Paladins and Rogues may experience limitations of their roles. Paladins won’t be needed to right the wrongs of evils and they won’t usually consent to fighting or killing for pure sport. Plus, as half classes go, Paladins are notoriously limited in both combat prowess and casting ability. Rangers, another half class, on the other hand have razor sharp combat abilities and great supportive spells. Rogues aren’t really meant for grinding in head to head combat, and, unless you have to them rolling in teams, the Rogue losses many of his class features. Their only saving grace is the fact that they have so many skill points that they can dominate outside the arena, but if you want to go that route then maybe you should use a bard. Their performances can sway the crowd, and stupefy opponents. They can dominate outside of the ring where they can use their influence to set up matches, create teams or alter their own venues (such as challenging someone to a no-holds-barred match in a hell-in-the-cell).

Clerics are good because they can swing a big stick while sporting mithiral Speedos. There may be an issue with the fact that they use their god’s power in the conquest of sport and entertainment. If so they can at least find gainful employment to heal the bashed, broken and dead though their use may be limited since your PC’s aren’t full on adventuring.

You may find other applicable issues as you play as my own experience with this gaming style was tragically limited. If you have more you would like to add then please feel free to let me know.

Know Your Role- And Play It!

In this combat intensive game you may think it’s very modular and limited in the role playing department, but that couldn’t be further from the truth. You specifically have periods between the fighting where your players have nothing to do, but talk. They can talk to potential opponents to start rivalries, heal rifts, make allies, or break apart teams. They can use contacts and influence to change aspects of fights, or to increase the venue of their fight (go from a cover fighter to the main event!). They should be able to have, or be managers and make ‘stables’ where they have a group of semi-unified fighters (like DX or the NWO). There’s just really so many things outside the ring that you just can’t cover them all, and discovering them is half the fun, but you can also make it work in the ring as well. Don’t forget to introduce yourselves, or acknowledge your opponent before the match. Playing up the drama and talking smack can be very fun and sway the crowd. Make your attacks flashy and climatic, or pull the rope a dope and make your opponent look like a fool, and ruin their standing (which you could then use your sway with the commissioner to take their shot at the title…). And there is always a host of chances for zingy one liners. I seriously believe that instead of hurting your chances of role playing it will teach your players how to do it as they will have periods where combat isn’t an option and they will have to adapt or die (of boredom because they aren’t getting any action).

The Points to Focus On

• Don’t worry about setting up connecting plots or schemes. Just let the fights come and the players will pick their rivals and choose their fights.

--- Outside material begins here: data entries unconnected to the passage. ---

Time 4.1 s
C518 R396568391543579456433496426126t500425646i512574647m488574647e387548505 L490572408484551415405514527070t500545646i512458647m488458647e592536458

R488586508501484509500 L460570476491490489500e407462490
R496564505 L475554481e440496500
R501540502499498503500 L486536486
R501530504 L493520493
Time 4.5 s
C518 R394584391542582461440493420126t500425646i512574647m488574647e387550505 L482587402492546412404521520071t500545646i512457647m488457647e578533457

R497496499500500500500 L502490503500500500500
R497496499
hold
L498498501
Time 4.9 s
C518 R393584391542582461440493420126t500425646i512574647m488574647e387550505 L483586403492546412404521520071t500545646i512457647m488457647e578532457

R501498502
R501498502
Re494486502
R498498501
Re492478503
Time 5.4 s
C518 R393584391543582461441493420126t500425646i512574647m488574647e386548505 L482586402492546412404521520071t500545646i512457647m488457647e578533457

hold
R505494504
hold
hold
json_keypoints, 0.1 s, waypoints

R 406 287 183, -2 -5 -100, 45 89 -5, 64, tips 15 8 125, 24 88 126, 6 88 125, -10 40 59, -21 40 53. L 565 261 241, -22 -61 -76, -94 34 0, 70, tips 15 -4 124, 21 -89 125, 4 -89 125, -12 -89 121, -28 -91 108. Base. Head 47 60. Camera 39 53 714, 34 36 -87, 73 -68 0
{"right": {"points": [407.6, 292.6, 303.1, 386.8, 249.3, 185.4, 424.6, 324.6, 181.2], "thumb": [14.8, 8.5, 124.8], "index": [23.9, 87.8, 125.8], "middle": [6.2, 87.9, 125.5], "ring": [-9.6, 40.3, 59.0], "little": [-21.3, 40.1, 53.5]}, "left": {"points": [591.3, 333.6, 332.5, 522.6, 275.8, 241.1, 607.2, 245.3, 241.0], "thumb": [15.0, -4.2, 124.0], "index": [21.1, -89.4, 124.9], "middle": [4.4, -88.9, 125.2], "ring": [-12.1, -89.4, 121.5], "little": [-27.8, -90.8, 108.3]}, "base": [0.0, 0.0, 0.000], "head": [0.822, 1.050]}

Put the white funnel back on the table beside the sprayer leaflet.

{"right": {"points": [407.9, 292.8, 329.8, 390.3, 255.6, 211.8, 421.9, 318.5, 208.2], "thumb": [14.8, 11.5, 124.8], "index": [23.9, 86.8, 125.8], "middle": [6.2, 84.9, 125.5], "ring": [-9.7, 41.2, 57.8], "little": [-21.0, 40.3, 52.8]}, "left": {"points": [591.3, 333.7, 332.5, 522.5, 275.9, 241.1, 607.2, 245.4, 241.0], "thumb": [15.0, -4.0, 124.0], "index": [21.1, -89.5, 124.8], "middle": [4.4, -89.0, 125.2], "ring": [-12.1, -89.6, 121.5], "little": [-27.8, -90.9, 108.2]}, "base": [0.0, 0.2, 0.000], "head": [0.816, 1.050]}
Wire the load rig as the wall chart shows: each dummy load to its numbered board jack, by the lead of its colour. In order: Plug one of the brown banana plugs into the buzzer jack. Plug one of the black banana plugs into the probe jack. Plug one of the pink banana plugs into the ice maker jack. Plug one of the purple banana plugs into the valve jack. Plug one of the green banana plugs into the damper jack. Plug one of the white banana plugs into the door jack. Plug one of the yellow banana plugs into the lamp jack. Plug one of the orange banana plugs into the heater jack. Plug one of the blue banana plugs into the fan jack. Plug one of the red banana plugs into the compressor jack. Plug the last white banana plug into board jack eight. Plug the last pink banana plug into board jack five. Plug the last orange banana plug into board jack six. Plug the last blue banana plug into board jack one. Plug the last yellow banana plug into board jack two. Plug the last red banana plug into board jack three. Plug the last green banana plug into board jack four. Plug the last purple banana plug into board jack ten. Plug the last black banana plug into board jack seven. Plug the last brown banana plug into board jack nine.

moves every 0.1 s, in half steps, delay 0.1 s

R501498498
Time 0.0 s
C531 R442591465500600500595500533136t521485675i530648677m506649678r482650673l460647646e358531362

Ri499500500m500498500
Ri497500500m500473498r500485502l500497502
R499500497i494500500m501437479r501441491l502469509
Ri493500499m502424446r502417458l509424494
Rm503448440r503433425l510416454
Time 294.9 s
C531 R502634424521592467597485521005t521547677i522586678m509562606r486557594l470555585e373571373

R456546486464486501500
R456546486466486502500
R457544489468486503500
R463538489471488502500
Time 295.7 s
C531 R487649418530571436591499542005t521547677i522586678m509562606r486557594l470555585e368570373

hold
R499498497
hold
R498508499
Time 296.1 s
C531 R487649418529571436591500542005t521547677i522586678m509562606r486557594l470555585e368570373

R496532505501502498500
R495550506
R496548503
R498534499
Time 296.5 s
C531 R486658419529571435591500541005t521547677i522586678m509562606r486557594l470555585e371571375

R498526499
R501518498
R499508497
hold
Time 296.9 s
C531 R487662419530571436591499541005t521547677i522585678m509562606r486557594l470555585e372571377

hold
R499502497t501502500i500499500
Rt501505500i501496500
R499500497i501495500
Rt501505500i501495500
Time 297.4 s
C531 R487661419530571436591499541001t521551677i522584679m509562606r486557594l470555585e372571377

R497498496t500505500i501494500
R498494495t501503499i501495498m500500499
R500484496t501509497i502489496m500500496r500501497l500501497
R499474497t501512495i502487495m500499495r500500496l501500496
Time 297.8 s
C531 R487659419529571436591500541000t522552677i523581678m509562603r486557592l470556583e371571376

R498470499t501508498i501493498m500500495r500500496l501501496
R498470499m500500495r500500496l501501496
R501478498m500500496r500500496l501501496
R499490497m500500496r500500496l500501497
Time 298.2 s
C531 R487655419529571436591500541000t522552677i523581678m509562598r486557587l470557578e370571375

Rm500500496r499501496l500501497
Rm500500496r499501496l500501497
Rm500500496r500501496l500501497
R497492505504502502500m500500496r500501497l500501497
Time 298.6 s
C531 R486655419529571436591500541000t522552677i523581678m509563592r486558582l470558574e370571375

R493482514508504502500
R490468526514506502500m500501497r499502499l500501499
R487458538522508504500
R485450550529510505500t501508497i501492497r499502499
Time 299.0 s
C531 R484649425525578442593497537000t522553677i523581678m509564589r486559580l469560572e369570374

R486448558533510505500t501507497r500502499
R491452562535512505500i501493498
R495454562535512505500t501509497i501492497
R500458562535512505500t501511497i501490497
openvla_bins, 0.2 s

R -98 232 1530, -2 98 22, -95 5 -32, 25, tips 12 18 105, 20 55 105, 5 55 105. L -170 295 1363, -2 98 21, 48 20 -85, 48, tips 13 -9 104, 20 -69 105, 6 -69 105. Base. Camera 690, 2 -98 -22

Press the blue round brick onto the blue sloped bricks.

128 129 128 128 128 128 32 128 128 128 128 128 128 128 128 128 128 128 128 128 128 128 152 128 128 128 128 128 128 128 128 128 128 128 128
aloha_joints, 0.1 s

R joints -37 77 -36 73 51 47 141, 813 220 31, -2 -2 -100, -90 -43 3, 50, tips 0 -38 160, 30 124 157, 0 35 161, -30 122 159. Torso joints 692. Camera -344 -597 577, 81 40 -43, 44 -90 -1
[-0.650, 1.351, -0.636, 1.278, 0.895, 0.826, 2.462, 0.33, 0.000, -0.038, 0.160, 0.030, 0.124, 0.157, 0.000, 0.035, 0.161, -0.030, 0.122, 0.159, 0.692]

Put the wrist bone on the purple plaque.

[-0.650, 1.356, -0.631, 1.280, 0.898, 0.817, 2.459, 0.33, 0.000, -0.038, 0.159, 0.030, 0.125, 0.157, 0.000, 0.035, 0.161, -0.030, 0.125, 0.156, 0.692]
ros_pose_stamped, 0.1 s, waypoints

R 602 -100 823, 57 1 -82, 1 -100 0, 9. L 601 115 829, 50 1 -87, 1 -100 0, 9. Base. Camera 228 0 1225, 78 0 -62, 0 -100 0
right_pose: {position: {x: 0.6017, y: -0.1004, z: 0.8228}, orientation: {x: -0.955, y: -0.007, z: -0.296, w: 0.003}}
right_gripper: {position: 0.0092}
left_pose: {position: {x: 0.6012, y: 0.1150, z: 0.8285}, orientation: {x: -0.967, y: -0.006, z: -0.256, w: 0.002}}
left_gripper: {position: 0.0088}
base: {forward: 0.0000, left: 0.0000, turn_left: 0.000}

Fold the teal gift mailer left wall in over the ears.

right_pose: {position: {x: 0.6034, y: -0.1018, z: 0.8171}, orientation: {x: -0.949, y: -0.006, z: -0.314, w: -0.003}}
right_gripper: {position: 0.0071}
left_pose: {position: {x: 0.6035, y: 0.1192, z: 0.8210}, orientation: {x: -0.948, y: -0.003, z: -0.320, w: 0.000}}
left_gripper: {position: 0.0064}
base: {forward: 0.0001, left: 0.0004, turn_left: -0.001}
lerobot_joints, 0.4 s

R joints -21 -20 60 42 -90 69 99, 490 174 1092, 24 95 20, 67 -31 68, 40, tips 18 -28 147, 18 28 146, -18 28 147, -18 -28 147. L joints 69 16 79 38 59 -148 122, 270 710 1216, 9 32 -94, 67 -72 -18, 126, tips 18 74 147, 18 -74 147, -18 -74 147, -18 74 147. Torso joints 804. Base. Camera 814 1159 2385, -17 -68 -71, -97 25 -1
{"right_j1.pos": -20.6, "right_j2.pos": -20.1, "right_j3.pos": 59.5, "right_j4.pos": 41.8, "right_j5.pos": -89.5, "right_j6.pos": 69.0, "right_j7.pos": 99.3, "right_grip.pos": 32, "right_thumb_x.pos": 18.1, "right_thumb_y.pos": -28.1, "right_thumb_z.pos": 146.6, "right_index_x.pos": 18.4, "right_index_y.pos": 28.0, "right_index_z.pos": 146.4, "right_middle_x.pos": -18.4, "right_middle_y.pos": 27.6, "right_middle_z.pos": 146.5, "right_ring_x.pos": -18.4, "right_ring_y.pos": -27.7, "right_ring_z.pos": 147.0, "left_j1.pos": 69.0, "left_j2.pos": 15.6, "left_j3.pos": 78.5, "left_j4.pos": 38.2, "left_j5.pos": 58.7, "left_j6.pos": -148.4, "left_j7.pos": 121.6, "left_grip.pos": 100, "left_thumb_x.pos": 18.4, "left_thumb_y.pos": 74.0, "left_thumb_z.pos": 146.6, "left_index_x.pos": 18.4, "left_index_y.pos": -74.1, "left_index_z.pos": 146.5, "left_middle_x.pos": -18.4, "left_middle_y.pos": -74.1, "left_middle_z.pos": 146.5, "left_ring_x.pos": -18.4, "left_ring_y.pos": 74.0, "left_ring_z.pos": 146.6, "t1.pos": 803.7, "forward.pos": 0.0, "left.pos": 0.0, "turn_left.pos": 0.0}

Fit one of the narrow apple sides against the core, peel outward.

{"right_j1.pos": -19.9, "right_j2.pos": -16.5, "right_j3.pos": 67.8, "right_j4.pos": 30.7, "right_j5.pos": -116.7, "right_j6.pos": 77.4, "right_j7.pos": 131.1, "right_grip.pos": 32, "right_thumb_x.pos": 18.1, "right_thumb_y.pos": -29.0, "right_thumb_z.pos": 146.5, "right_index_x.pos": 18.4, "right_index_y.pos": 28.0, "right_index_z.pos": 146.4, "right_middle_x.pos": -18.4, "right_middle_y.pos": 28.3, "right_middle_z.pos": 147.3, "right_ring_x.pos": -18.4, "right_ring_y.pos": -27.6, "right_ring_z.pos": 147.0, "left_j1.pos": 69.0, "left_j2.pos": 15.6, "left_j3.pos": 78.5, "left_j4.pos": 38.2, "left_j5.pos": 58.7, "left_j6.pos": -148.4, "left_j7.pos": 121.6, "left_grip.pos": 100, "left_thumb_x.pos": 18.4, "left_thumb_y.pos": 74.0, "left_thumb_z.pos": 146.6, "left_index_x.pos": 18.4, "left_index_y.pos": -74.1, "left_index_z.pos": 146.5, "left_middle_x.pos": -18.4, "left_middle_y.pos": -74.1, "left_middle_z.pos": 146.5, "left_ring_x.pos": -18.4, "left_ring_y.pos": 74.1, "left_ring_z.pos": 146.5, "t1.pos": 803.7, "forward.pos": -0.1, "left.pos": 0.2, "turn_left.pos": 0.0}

• Try to come up with as creative of fight scenarios as you can. I like to start with a theme and then top it off with climatic finisher. Like I had a number of water challenges culminate into a death match with a kraken in an arena that’s steadily filling up with water.

• If your players aren’t taking advantage of the chances to play up the game between bouts in the arena then take the extra step. Have NPC’s approach them and start a friendship or a rivalry depending on their first impressions. Have those that participate move up the ranks and the others who don’t get it get stuck with the crappy or more deadly fights.

• You can break up the monotony of the continuous Mortal Kombat fights with interspersed quests. They can be for personal quests to fix things at home, or to find a special item they may need to have to take on a future rivial.

• A whole game of this may get old, as especially as your characters reach epic levels. You could make these periodic scenarios. Your younger characters may need a way to get experience and money, or your more experienced characters maybe looking for a way to gain fame and glory. We always worked in a worldwide fight of the most powerful warriors for domination or ultimate props.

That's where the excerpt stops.